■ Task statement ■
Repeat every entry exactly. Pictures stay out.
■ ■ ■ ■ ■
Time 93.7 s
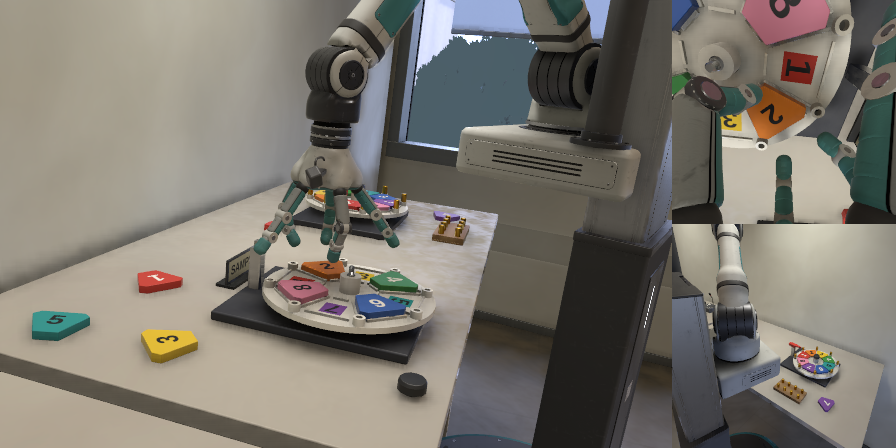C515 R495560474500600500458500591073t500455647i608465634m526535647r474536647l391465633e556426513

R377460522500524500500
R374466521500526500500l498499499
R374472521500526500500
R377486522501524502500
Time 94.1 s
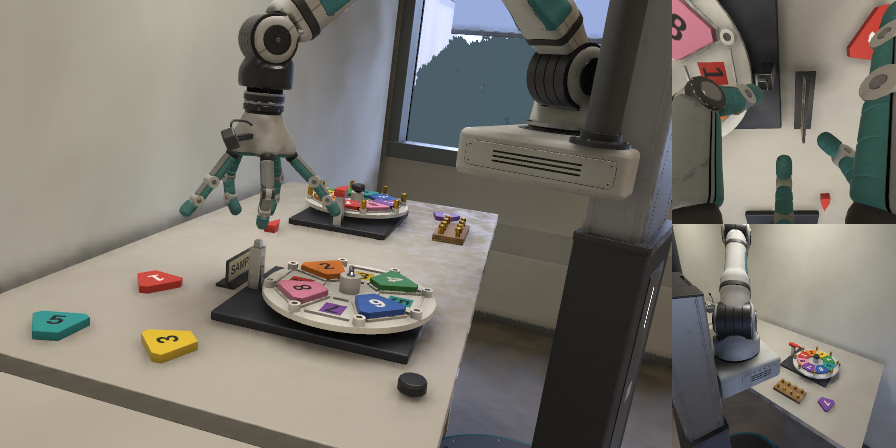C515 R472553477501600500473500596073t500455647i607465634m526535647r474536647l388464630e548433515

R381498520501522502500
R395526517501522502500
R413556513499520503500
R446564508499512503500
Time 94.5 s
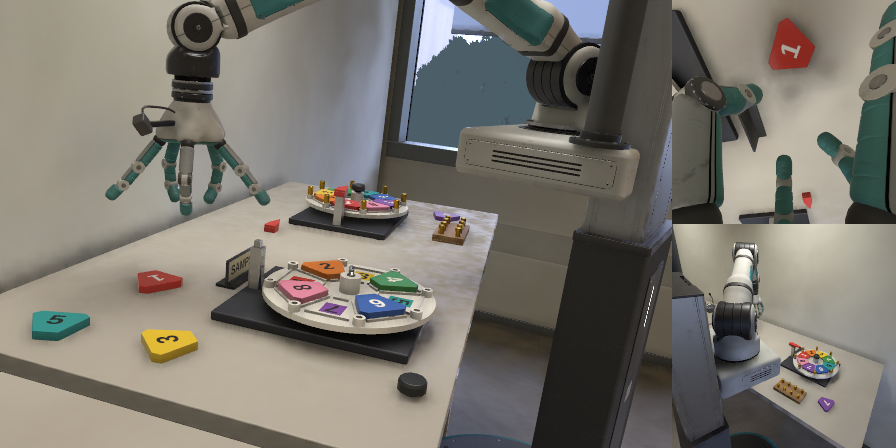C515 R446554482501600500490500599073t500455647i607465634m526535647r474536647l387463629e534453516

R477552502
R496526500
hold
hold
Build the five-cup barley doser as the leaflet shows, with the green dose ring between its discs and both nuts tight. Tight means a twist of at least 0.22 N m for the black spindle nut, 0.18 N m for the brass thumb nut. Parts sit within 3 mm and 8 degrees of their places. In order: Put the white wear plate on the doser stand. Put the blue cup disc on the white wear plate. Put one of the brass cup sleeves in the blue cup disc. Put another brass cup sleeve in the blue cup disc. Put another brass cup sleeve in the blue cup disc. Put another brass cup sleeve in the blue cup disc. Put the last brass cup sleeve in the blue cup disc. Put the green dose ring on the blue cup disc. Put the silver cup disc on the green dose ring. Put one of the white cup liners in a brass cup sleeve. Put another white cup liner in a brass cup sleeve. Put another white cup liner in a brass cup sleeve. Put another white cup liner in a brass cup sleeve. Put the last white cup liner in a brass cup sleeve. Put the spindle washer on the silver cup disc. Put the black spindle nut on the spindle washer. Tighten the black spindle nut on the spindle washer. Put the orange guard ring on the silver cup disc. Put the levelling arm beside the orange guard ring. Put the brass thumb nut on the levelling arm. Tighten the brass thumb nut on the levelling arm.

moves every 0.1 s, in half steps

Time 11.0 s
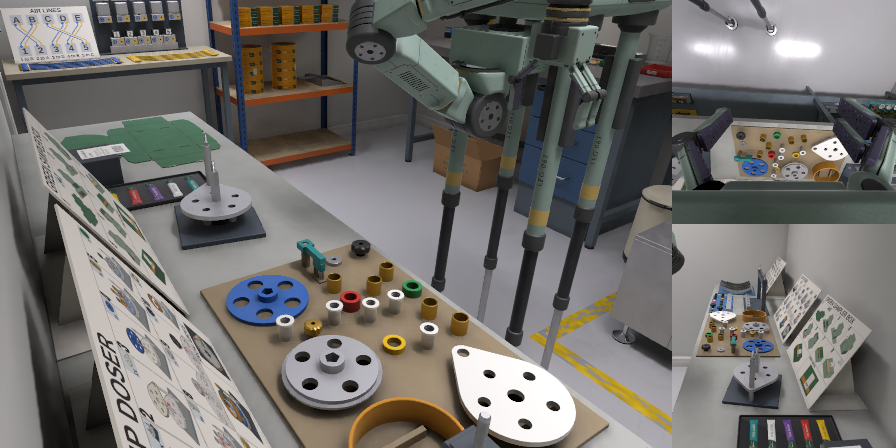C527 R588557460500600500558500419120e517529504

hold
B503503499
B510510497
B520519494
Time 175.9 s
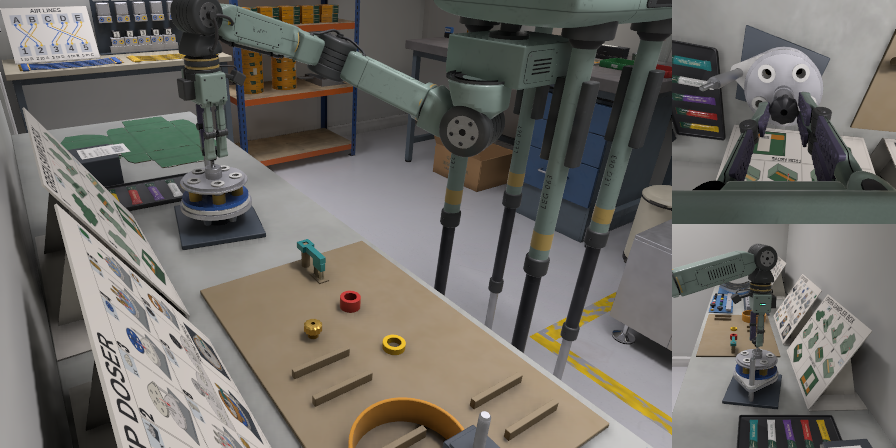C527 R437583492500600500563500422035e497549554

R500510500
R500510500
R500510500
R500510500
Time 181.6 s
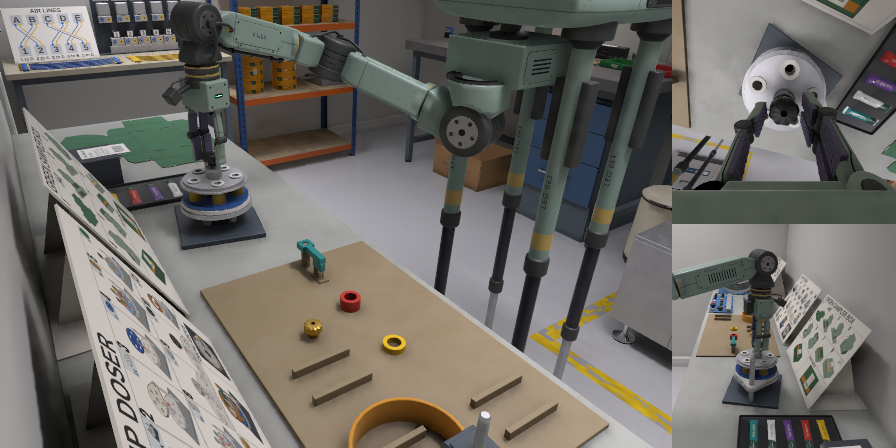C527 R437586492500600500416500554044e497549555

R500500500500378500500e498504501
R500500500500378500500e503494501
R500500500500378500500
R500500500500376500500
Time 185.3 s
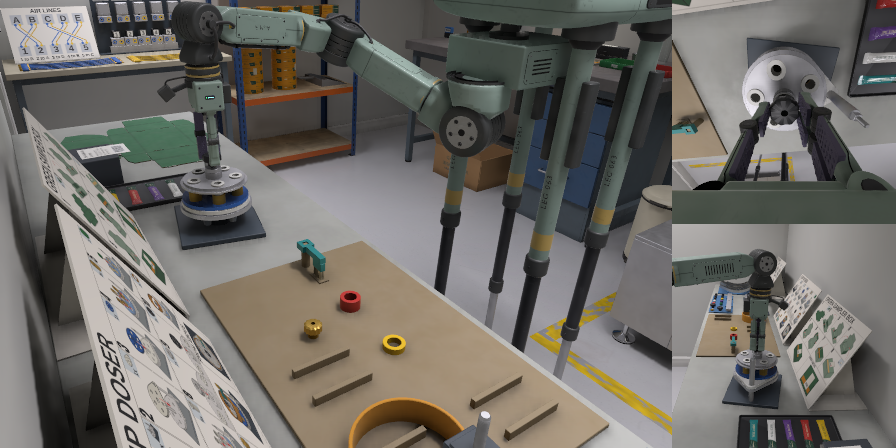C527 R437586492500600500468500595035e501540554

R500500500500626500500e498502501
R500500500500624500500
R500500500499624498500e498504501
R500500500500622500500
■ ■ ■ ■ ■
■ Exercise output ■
Time 93.7 s
C515 R495560474500600500458500591073t500455647i608465634m526535647r474536647l391465633e556426513

R377460522500524500500
R374466521500526500500l498499499
R374472521500526500500
R377486522501524502500
Time 94.1 s
C515 R472553477501600500473500596073t500455647i607465634m526535647r474536647l388464630e548433515

R381498520501522502500
R395526517501522502500
R413556513499520503500
R446564508499512503500
Time 94.5 s
C515 R446554482501600500490500599073t500455647i607465634m526535647r474536647l387463629e534453516

R477552502
R496526500
hold
hold
Build the five-cup barley doser as the leaflet shows, with the green dose ring between its discs and both nuts tight. Tight means a twist of at least 0.22 N m for the black spindle nut, 0.18 N m for the brass thumb nut. Parts sit within 3 mm and 8 degrees of their places. In order: Put the white wear plate on the doser stand. Put the blue cup disc on the white wear plate. Put one of the brass cup sleeves in the blue cup disc. Put another brass cup sleeve in the blue cup disc. Put another brass cup sleeve in the blue cup disc. Put another brass cup sleeve in the blue cup disc. Put the last brass cup sleeve in the blue cup disc. Put the green dose ring on the blue cup disc. Put the silver cup disc on the green dose ring. Put one of the white cup liners in a brass cup sleeve. Put another white cup liner in a brass cup sleeve. Put another white cup liner in a brass cup sleeve. Put another white cup liner in a brass cup sleeve. Put the last white cup liner in a brass cup sleeve. Put the spindle washer on the silver cup disc. Put the black spindle nut on the spindle washer. Tighten the black spindle nut on the spindle washer. Put the orange guard ring on the silver cup disc. Put the levelling arm beside the orange guard ring. Put the brass thumb nut on the levelling arm. Tighten the brass thumb nut on the levelling arm.

moves every 0.1 s, in half steps

Time 11.0 s
C527 R588557460500600500558500419120e517529504

hold
B503503499
B510510497
B520519494
Time 175.9 s
C527 R437583492500600500563500422035e497549554

R500510500
R500510500
R500510500
R500510500
Time 181.6 s
C527 R437586492500600500416500554044e497549555

R500500500500378500500e498504501
R500500500500378500500e503494501
R500500500500378500500
R500500500500376500500
Time 185.3 s
C527 R437586492500600500468500595035e501540554

R500500500500626500500e498502501
R500500500500624500500
R500500500499624498500e498504501
R500500500500622500500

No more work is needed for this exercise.